Promotional single by RichGirl featuring Bun B

from the album RichGirl
- Released: February 6, 2009
- Recorded: 2007–2008
- Genre: R&B, hip hop
- Length: 4:31 3:51 (Alternate version)
- Label: Richcraft/Jive
- Songwriter: Rich Harrison

RichGirl singles chronology
|  | 24s (2009) | He Ain't wit Me Now (Tho) (2009) |

= 24's (RichGirl song) =

"24's" (pronounced "24 inches") is a song performed by R&B girl group RichGirl featuring United States rapper Bun B. of UGK. The song was produced by Rich Harrison, and was released as a promotional single from their self-titled debut album on February 6, 2009 on iTunes. The song garnered critical acclaim for its low-slung Southern-touch, and gained multiple comparisons to former R&B girl-group Destiny's Child. The song was performed multiple times by the group, and managed to peak at number sixty-eight on Billboards Hot R&B/Hip-Hop Songs.

==Background==
"24's" was released on American iTunes Store's on February 5, 2009. The song credits featured rapper Bun B from UGK. The song was written and produced by the group's founder, Rich Harrison, who also penned the group's lead single "He Ain't wit Me Now (Tho)". Following the song's release, separate remixes were created by rappers Jim Jones and Lloyd Banks and were expected to be released. In an interview with Billboard, Brave revealed that her rapping alter-ego, Kiki Bravery, created an additional remix, which is also currently awaiting release.

==Critical reception & composition==
"24's" garnered positive reviews from critics, most of whom acclaimed the song's thumping beat, and true R&B grit. Andy Kellman of AllMusic compared the song to Harrison's previously produced "Soldier" (2004) by Destiny's Child, with an added touch of elegance by the group's harmonization. Noting an influence from David Banner and Lil Flip's "Like a Pimp," Felipe Delerme of FADER favored the " multi-culti foursome" for their ability to revive "Glam&B". Jermy Leeuwis of MusicRemedy awarded the song five out of five stars, praising the song as a classic and noted the group's ability to stand out from other groups previously formed, as "each of them individually is just talented as the girl to their right and left." NewMusicReviews complimented Bun B's addition to the song as fantastic, and continued to compliment the girl's performance in the song as similar to Beyoncé. Burmy of DJBooth described the group as a "Voltron of sorts," praising the group's ability to change the game with their style, sass, and swagger "24's".
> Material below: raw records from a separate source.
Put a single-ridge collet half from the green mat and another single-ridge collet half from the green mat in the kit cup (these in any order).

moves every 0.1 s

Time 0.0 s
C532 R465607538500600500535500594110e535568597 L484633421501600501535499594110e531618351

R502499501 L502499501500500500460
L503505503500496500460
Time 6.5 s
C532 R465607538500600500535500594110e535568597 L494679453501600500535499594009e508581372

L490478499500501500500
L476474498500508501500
"24's" has been described as a low-slung Southern-touched single with an elegant spin on a Destiny's Child-inspired track. Harrison creates a throwback production for the track. Lyrically, RichGirl aim to please their man. The song's title references the twenty-four inches that a man's car hovers from the ground, which would involve the act of sex.

==Live performances==
The song was first performed live at the Kiss FM Concert, where the girls wore simple, casual clothing. The girls later performed at the BK FamFest Atlanta and have more recently performed at the WNBA All Star Game. The song was also performed at Beyoncé Knowles's I Am... World Tour as an opening act.

==Chart performance==
"24's" debuted on Billboards Hot R&B/Hip-Hop Songs at number ninety-two. After a couple weeks stalling on the charts, the song climbed up the charts at number eighty-three. The song later peaked on its third week on the U.S. R&B/Hip-Hop at number 68.